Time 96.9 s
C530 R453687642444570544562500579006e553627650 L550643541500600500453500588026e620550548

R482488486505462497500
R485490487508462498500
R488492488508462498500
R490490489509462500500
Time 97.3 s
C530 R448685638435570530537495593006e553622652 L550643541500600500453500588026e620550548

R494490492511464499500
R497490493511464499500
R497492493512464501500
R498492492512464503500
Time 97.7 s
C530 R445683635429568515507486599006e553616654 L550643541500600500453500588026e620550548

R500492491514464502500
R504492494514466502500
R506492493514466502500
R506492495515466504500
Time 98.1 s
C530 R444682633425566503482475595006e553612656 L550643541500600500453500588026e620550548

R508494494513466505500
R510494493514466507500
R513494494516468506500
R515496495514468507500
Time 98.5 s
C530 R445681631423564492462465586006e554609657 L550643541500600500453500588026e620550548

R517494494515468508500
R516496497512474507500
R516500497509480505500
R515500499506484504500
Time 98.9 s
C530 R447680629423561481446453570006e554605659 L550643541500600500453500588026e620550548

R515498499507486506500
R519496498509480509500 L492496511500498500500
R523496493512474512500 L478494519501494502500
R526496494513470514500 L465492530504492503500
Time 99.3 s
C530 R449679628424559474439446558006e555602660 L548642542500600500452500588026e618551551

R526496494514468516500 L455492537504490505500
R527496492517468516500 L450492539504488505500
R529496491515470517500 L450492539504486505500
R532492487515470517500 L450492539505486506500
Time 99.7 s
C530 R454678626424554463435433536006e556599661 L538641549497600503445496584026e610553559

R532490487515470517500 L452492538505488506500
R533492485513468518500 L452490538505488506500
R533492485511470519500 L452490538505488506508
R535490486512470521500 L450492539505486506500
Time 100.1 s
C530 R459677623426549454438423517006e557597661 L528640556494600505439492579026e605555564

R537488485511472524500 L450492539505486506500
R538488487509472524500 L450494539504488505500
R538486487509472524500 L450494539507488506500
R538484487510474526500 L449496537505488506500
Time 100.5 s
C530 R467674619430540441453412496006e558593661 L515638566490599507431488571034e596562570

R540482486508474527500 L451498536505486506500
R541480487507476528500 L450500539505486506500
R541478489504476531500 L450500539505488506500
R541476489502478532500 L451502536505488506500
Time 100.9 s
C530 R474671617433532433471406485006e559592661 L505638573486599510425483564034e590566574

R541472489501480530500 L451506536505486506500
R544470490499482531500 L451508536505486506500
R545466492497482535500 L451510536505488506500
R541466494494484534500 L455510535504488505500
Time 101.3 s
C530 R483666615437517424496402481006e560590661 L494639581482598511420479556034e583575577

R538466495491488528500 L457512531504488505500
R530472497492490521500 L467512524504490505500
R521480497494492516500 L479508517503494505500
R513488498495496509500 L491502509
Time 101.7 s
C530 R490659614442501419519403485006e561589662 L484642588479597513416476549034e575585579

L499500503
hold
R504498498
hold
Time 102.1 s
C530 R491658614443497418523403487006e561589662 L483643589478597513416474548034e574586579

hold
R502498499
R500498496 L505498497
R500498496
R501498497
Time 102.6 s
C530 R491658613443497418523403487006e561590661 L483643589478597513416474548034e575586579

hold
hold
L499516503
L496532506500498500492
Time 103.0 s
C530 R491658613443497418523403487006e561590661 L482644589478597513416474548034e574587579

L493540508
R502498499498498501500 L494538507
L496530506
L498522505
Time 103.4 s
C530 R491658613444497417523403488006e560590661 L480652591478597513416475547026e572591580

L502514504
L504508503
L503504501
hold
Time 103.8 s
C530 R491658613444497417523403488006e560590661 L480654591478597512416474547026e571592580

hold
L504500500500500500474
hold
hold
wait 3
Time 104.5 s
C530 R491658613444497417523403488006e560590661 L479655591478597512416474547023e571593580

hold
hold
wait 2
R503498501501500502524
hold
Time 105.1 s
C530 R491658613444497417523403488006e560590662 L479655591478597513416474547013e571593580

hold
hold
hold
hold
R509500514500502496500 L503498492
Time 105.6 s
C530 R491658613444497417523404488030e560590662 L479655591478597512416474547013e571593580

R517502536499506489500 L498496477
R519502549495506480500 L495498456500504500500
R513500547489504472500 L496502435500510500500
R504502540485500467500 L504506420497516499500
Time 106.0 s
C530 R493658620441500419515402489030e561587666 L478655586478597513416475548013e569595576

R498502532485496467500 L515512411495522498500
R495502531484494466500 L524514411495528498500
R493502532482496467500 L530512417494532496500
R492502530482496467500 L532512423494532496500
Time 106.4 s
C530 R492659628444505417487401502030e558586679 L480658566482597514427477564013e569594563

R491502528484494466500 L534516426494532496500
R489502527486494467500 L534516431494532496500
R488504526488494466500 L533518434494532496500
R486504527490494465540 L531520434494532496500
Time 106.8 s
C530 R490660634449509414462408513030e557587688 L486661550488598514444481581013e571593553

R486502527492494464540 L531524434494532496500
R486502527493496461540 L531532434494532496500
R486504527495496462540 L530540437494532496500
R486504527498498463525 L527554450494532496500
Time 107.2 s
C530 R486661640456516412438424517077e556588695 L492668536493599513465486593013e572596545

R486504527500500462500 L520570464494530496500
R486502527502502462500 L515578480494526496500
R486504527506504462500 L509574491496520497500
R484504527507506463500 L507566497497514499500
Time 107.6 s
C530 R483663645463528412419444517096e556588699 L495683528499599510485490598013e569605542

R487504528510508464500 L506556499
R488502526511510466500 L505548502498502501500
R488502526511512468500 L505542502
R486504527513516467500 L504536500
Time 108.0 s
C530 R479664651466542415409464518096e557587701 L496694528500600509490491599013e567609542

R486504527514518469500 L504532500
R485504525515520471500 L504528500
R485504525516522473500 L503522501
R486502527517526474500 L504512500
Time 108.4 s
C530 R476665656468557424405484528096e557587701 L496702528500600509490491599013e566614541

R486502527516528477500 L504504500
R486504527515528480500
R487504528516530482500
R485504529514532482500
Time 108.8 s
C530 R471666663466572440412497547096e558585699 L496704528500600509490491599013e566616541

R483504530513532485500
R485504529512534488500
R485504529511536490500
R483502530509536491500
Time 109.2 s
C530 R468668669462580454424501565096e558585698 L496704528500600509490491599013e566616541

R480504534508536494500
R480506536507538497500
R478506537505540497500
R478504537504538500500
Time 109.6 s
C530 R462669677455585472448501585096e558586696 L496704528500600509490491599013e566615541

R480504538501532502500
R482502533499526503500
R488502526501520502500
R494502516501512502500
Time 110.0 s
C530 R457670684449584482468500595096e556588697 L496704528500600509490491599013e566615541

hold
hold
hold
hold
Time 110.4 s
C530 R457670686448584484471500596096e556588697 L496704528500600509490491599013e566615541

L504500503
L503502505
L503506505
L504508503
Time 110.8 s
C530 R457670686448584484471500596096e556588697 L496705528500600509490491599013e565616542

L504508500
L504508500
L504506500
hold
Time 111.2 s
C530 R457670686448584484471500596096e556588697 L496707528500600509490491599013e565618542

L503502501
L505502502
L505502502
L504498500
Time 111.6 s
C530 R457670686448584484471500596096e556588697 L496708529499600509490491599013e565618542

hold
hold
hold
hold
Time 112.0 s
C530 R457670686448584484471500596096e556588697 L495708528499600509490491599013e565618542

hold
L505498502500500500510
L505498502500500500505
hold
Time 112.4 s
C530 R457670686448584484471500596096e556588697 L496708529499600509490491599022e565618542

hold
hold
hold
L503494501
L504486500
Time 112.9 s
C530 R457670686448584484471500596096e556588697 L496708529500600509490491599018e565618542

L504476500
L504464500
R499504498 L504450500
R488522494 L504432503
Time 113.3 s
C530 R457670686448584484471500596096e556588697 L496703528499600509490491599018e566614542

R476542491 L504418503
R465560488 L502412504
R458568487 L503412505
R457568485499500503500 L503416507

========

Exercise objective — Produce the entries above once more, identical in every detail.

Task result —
Time 96.9 s
C530 R453687642444570544562500579006e553627650 L550643541500600500453500588026e620550548

R482488486505462497500
R485490487508462498500
R488492488508462498500
R490490489509462500500
Time 97.3 s
C530 R448685638435570530537495593006e553622652 L550643541500600500453500588026e620550548

R494490492511464499500
R497490493511464499500
R497492493512464501500
R498492492512464503500
Time 97.7 s
C530 R445683635429568515507486599006e553616654 L550643541500600500453500588026e620550548

R500492491514464502500
R504492494514466502500
R506492493514466502500
R506492495515466504500
Time 98.1 s
C530 R444682633425566503482475595006e553612656 L550643541500600500453500588026e620550548

R508494494513466505500
R510494493514466507500
R513494494516468506500
R515496495514468507500
Time 98.5 s
C530 R445681631423564492462465586006e554609657 L550643541500600500453500588026e620550548

R517494494515468508500
R516496497512474507500
R516500497509480505500
R515500499506484504500
Time 98.9 s
C530 R447680629423561481446453570006e554605659 L550643541500600500453500588026e620550548

R515498499507486506500
R519496498509480509500 L492496511500498500500
R523496493512474512500 L478494519501494502500
R526496494513470514500 L465492530504492503500
Time 99.3 s
C530 R449679628424559474439446558006e555602660 L548642542500600500452500588026e618551551

R526496494514468516500 L455492537504490505500
R527496492517468516500 L450492539504488505500
R529496491515470517500 L450492539504486505500
R532492487515470517500 L450492539505486506500
Time 99.7 s
C530 R454678626424554463435433536006e556599661 L538641549497600503445496584026e610553559

R532490487515470517500 L452492538505488506500
R533492485513468518500 L452490538505488506500
R533492485511470519500 L452490538505488506508
R535490486512470521500 L450492539505486506500
Time 100.1 s
C530 R459677623426549454438423517006e557597661 L528640556494600505439492579026e605555564

R537488485511472524500 L450492539505486506500
R538488487509472524500 L450494539504488505500
R538486487509472524500 L450494539507488506500
R538484487510474526500 L449496537505488506500
Time 100.5 s
C530 R467674619430540441453412496006e558593661 L515638566490599507431488571034e596562570

R540482486508474527500 L451498536505486506500
R541480487507476528500 L450500539505486506500
R541478489504476531500 L450500539505488506500
R541476489502478532500 L451502536505488506500
Time 100.9 s
C530 R474671617433532433471406485006e559592661 L505638573486599510425483564034e590566574

R541472489501480530500 L451506536505486506500
R544470490499482531500 L451508536505486506500
R545466492497482535500 L451510536505488506500
R541466494494484534500 L455510535504488505500
Time 101.3 s
C530 R483666615437517424496402481006e560590661 L494639581482598511420479556034e583575577

R538466495491488528500 L457512531504488505500
R530472497492490521500 L467512524504490505500
R521480497494492516500 L479508517503494505500
R513488498495496509500 L491502509
Time 101.7 s
C530 R490659614442501419519403485006e561589662 L484642588479597513416476549034e575585579

L499500503
hold
R504498498
hold
Time 102.1 s
C530 R491658614443497418523403487006e561589662 L483643589478597513416474548034e574586579

hold
R502498499
R500498496 L505498497
R500498496
R501498497
Time 102.6 s
C530 R491658613443497418523403487006e561590661 L483643589478597513416474548034e575586579

hold
hold
L499516503
L496532506500498500492
Time 103.0 s
C530 R491658613443497418523403487006e561590661 L482644589478597513416474548034e574587579

L493540508
R502498499498498501500 L494538507
L496530506
L498522505
Time 103.4 s
C530 R491658613444497417523403488006e560590661 L480652591478597513416475547026e572591580

L502514504
L504508503
L503504501
hold
Time 103.8 s
C530 R491658613444497417523403488006e560590661 L480654591478597512416474547026e571592580

hold
L504500500500500500474
hold
hold
wait 3
Time 104.5 s
C530 R491658613444497417523403488006e560590661 L479655591478597512416474547023e571593580

hold
hold
wait 2
R503498501501500502524
hold
Time 105.1 s
C530 R491658613444497417523403488006e560590662 L479655591478597513416474547013e571593580

hold
hold
hold
hold
R509500514500502496500 L503498492
Time 105.6 s
C530 R491658613444497417523404488030e560590662 L479655591478597512416474547013e571593580

R517502536499506489500 L498496477
R519502549495506480500 L495498456500504500500
R513500547489504472500 L496502435500510500500
R504502540485500467500 L504506420497516499500
Time 106.0 s
C530 R493658620441500419515402489030e561587666 L478655586478597513416475548013e569595576

R498502532485496467500 L515512411495522498500
R495502531484494466500 L524514411495528498500
R493502532482496467500 L530512417494532496500
R492502530482496467500 L532512423494532496500
Time 106.4 s
C530 R492659628444505417487401502030e558586679 L480658566482597514427477564013e569594563

R491502528484494466500 L534516426494532496500
R489502527486494467500 L534516431494532496500
R488504526488494466500 L533518434494532496500
R486504527490494465540 L531520434494532496500
Time 106.8 s
C530 R490660634449509414462408513030e557587688 L486661550488598514444481581013e571593553

R486502527492494464540 L531524434494532496500
R486502527493496461540 L531532434494532496500
R486504527495496462540 L530540437494532496500
R486504527498498463525 L527554450494532496500
Time 107.2 s
C530 R486661640456516412438424517077e556588695 L492668536493599513465486593013e572596545

R486504527500500462500 L520570464494530496500
R486502527502502462500 L515578480494526496500
R486504527506504462500 L509574491496520497500
R484504527507506463500 L507566497497514499500
Time 107.6 s
C530 R483663645463528412419444517096e556588699 L495683528499599510485490598013e569605542

R487504528510508464500 L506556499
R488502526511510466500 L505548502498502501500
R488502526511512468500 L505542502
R486504527513516467500 L504536500
Time 108.0 s
C530 R479664651466542415409464518096e557587701 L496694528500600509490491599013e567609542

R486504527514518469500 L504532500
R485504525515520471500 L504528500
R485504525516522473500 L503522501
R486502527517526474500 L504512500
Time 108.4 s
C530 R476665656468557424405484528096e557587701 L496702528500600509490491599013e566614541

R486502527516528477500 L504504500
R486504527515528480500
R487504528516530482500
R485504529514532482500
Time 108.8 s
C530 R471666663466572440412497547096e558585699 L496704528500600509490491599013e566616541

R483504530513532485500
R485504529512534488500
R485504529511536490500
R483502530509536491500
Time 109.2 s
C530 R468668669462580454424501565096e558585698 L496704528500600509490491599013e566616541

R480504534508536494500
R480506536507538497500
R478506537505540497500
R478504537504538500500
Time 109.6 s
C530 R462669677455585472448501585096e558586696 L496704528500600509490491599013e566615541

R480504538501532502500
R482502533499526503500
R488502526501520502500
R494502516501512502500
Time 110.0 s
C530 R457670684449584482468500595096e556588697 L496704528500600509490491599013e566615541

hold
hold
hold
hold
Time 110.4 s
C530 R457670686448584484471500596096e556588697 L496704528500600509490491599013e566615541

L504500503
L503502505
L503506505
L504508503
Time 110.8 s
C530 R457670686448584484471500596096e556588697 L496705528500600509490491599013e565616542

L504508500
L504508500
L504506500
hold
Time 111.2 s
C530 R457670686448584484471500596096e556588697 L496707528500600509490491599013e565618542

L503502501
L505502502
L505502502
L504498500
Time 111.6 s
C530 R457670686448584484471500596096e556588697 L496708529499600509490491599013e565618542

hold
hold
hold
hold
Time 112.0 s
C530 R457670686448584484471500596096e556588697 L495708528499600509490491599013e565618542

hold
L505498502500500500510
L505498502500500500505
hold
Time 112.4 s
C530 R457670686448584484471500596096e556588697 L496708529499600509490491599022e565618542

hold
hold
hold
L503494501
L504486500
Time 112.9 s
C530 R457670686448584484471500596096e556588697 L496708529500600509490491599018e565618542

L504476500
L504464500
R499504498 L504450500
R488522494 L504432503
Time 113.3 s
C530 R457670686448584484471500596096e556588697 L496703528499600509490491599018e566614542

R476542491 L504418503
R465560488 L502412504
R458568487 L503412505
R457568485499500503500 L503416507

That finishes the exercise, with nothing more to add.